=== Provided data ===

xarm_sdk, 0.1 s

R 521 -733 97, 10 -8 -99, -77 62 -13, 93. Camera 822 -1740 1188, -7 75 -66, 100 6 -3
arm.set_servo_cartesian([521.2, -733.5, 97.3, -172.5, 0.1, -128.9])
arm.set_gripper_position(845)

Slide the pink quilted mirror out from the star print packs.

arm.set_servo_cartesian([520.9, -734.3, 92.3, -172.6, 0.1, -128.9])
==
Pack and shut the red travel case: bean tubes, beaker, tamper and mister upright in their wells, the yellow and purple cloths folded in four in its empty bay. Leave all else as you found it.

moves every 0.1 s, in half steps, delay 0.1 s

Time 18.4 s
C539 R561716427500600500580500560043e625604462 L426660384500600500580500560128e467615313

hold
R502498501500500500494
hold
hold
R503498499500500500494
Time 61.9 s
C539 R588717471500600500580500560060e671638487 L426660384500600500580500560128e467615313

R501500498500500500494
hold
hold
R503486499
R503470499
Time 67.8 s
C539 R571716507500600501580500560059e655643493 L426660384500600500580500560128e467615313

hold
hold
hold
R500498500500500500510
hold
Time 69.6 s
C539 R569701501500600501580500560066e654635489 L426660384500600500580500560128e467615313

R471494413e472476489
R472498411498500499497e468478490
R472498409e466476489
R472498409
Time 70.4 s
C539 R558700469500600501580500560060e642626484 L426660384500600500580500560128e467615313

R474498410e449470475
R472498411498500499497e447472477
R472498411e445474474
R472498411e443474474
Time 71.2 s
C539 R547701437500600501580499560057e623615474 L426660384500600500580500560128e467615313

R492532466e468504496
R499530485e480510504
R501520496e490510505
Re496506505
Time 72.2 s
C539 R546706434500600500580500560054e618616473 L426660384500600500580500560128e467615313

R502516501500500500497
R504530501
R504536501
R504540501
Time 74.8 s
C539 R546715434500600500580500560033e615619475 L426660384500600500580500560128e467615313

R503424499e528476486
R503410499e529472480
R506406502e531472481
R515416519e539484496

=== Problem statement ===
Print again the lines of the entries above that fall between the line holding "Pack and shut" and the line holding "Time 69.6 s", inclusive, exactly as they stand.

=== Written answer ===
Pack and shut the red travel case: bean tubes, beaker, tamper and mister upright in their wells, the yellow and purple cloths folded in four in its empty bay. Leave all else as you found it.

moves every 0.1 s, in half steps, delay 0.1 s

Time 18.4 s
C539 R561716427500600500580500560043e625604462 L426660384500600500580500560128e467615313

hold
R502498501500500500494
hold
hold
R503498499500500500494
Time 61.9 s
C539 R588717471500600500580500560060e671638487 L426660384500600500580500560128e467615313

R501500498500500500494
hold
hold
R503486499
R503470499
Time 67.8 s
C539 R571716507500600501580500560059e655643493 L426660384500600500580500560128e467615313

hold
hold
hold
R500498500500500500510
hold
Time 69.6 s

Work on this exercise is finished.